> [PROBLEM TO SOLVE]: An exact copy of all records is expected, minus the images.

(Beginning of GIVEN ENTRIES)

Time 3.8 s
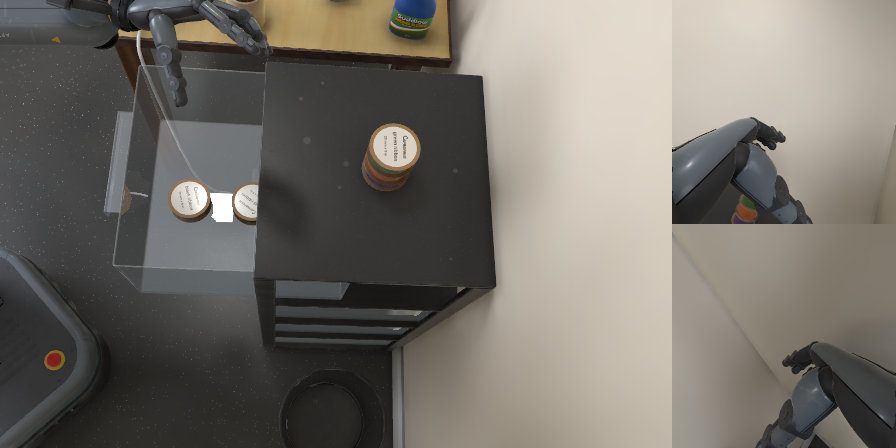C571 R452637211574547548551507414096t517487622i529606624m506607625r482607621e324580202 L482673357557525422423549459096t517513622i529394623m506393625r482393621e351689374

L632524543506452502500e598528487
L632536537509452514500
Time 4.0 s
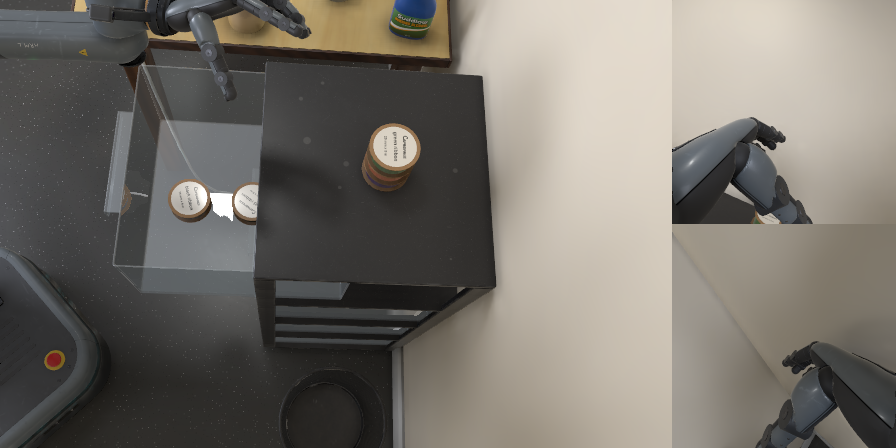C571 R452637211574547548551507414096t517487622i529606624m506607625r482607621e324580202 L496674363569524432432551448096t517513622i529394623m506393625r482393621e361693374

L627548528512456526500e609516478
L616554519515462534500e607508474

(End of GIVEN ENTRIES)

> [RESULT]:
Time 3.8 s
C571 R452637211574547548551507414096t517487622i529606624m506607625r482607621e324580202 L482673357557525422423549459096t517513622i529394623m506393625r482393621e351689374

L632524543506452502500e598528487
L632536537509452514500
Time 4.0 s
C571 R452637211574547548551507414096t517487622i529606624m506607625r482607621e324580202 L496674363569524432432551448096t517513622i529394623m506393625r482393621e361693374

L627548528512456526500e609516478
L616554519515462534500e607508474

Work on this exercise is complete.